В ризнице пухлый румяный иезуит и какой-то пожилой человек, оба в поношенных синих халатах, копались в ящике с гримом. Мальчики, которых уже загримировали, прохаживались тут же или растерянно топтались на одном месте, осторожно ощупывая свои раскрашенные лица кончиками пальцев. Молодой иезуит, гостивший в колледже, стоял посреди ризницы, засунув руки в глубокие боковые карманы, и плавно раскачивался на одном месте, то приподнимаясь на носки, то опускаясь на каблуки. Его маленькая голова с шелковистыми завитками рыжих волос и гладко выбритое лицо как нельзя лучше гармонировали с идеально чистой сутаной и с начищенными до блеска ботинками.
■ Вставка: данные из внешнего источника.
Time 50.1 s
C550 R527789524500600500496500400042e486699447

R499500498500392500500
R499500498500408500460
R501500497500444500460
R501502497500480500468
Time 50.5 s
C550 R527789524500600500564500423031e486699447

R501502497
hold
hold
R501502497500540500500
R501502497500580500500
Наблюдая за этой раскачивающейся фигурой и стараясь разгадать значение насмешливой улыбки священника, Стивен вспомнил, как отец перед отправкой его в Клонгоуз говорил, что иезуита всегда можно узнать по умению одеваться. И тут же подумал, что в характере отца есть что-то общее с этим улыбающимся, хорошо одетым священником, и вдруг ощутил осквернение священнического сана и самой ризницы, в тишину которой сейчас врывались громкая болтовня и шутки, а воздух был отравлен запахом грима и газовых рожков.
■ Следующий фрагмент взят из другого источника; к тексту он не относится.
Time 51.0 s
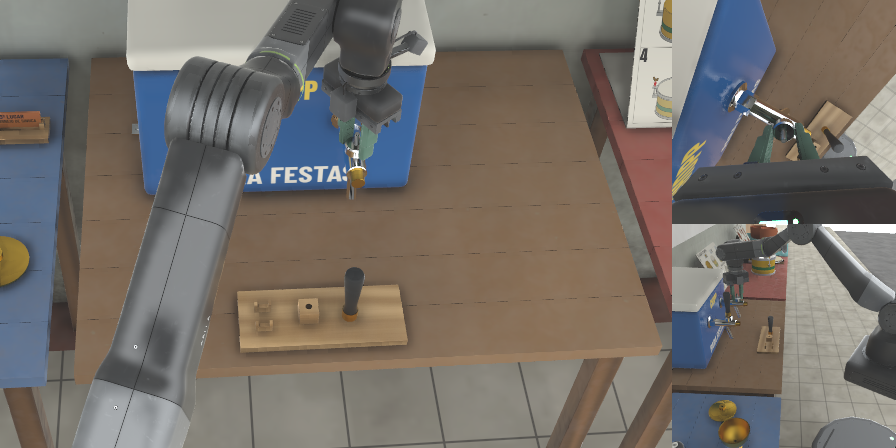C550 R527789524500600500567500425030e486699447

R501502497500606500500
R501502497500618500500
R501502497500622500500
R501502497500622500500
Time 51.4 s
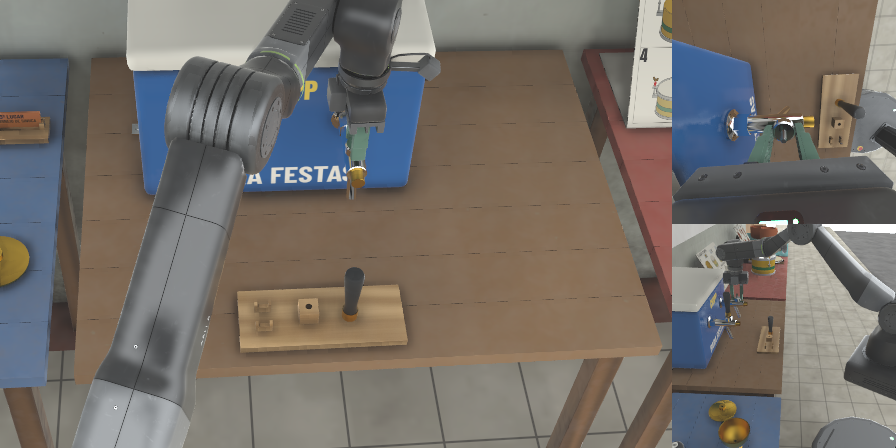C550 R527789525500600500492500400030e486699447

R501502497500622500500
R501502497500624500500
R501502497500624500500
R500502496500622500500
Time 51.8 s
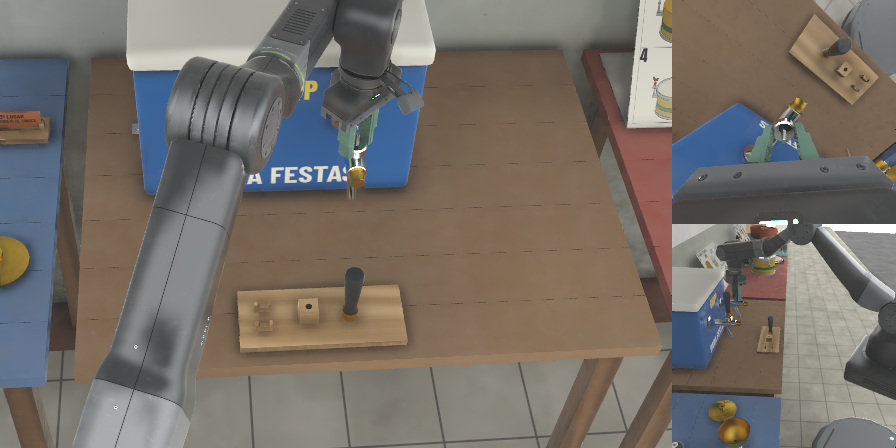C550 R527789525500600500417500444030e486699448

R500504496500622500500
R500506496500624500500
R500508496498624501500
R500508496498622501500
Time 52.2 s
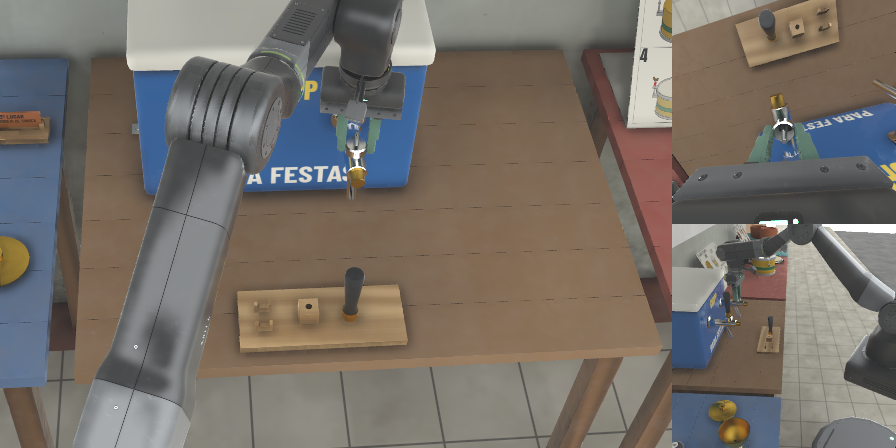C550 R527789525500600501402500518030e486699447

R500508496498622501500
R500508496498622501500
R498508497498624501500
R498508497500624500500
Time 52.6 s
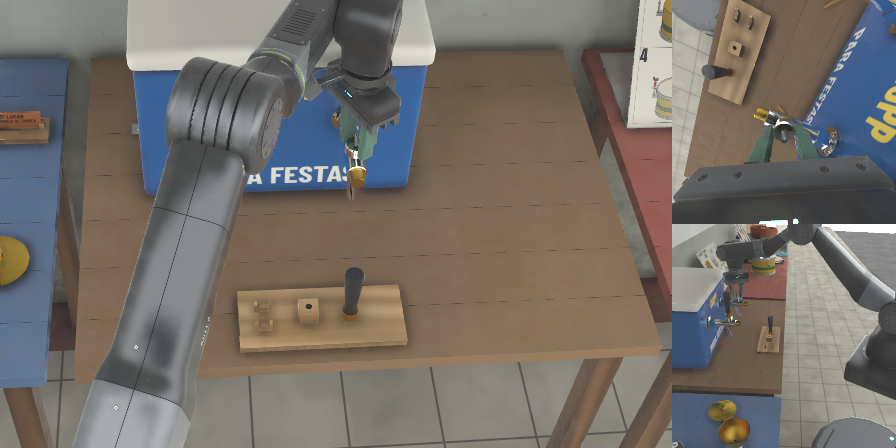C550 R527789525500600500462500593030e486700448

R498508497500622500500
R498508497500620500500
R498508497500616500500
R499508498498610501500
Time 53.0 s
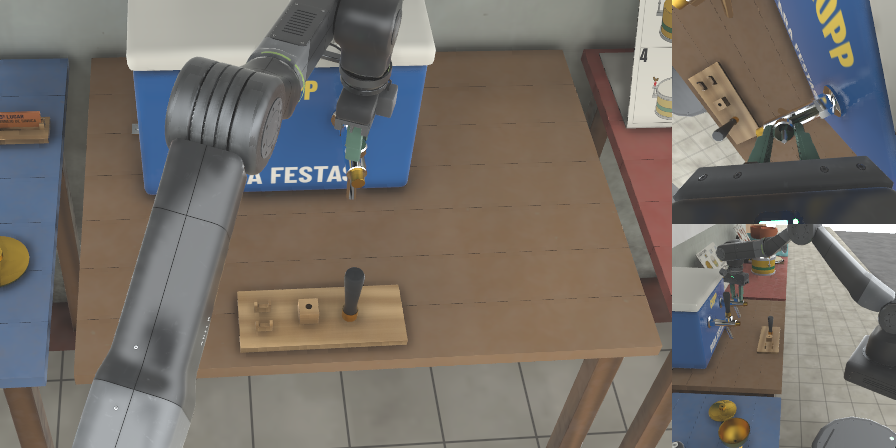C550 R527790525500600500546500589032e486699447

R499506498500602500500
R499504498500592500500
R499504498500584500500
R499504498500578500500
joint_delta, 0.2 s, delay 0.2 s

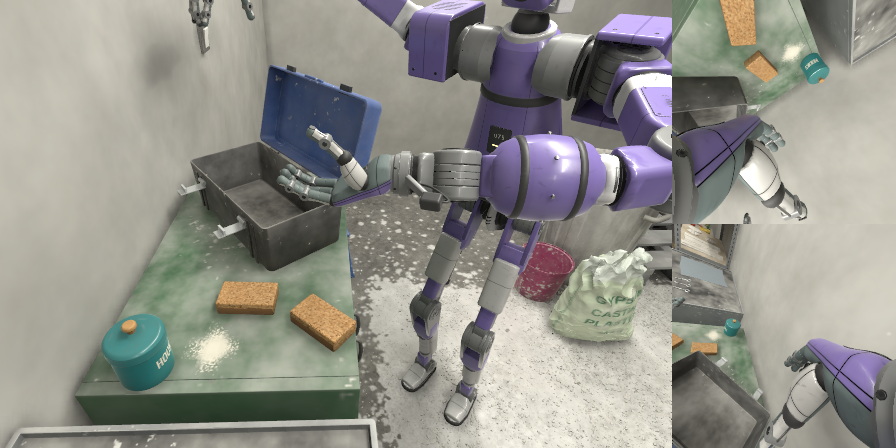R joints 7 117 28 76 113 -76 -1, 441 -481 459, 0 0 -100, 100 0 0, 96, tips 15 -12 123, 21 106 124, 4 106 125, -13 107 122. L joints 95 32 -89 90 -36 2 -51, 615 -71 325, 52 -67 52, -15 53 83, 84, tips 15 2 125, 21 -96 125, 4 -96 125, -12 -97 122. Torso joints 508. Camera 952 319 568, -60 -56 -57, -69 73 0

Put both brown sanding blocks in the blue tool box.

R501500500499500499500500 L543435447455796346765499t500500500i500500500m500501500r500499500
Пока пожилой человек в синем халате наводил ему морщины на лбу и накладывал синие и черные тени вокруг рта, он рассеянно слушал голос пухлого молодого иезуита, убеждавшего его говорить громко и отчетливо. Он услышал, как оркестр заиграл «Лилию Килларни», и подумал, что вот сейчас, через несколько секунд, поднимется занавес. Он не испытывал страха перед сценой, но роль, в которой он должен был выступать, казалась ему унизительной. Кровь прилила к его накрашенным щекам, когда он вспомнил некоторые свои реплики. Он представил себе, как она смотрит на него из зала серьезными, манящими глазами, и вмиг все его сомнения исчезли, уступив место спокойной уверенности. Его как будто наделили другой природой – он вдруг поддался заразительному детскому веселью, и оно растопило, вытеснило его угрюмую недоверчивость. На один редкостный миг он словно весь преобразился, охваченный истинно мальчишеской радостью; стоя за кулисами вместе с другими участниками спектакля, он вместе с ними смеялся от души, когда два здоровых священника рывками потащили вверх дергающийся и перекосившийся занавес.
Спустя несколько секунд он очутился на сцене среди ярких огней и тусклых декораций перед бессчетными лицами, смотревшими на него из пустоты пространства. Он с удивлением обнаружил, что пьеса, которая на репетициях казалась ему бессвязной и безжизненной, внезапно обрела какую-то собственную жизнь. Она словно разворачивалась сама, а он и его партнеры только помогали ей своими репликами. Когда представление окончилось и занавес опустился, он услышал, как пустота загрохотала аплодисментами, и сквозь щель сбоку увидел, как сплошная, состоящая из бессчетных лиц масса, перед которой он только что выступал, сейчас разорвалась и распалась на маленькие оживленные группы.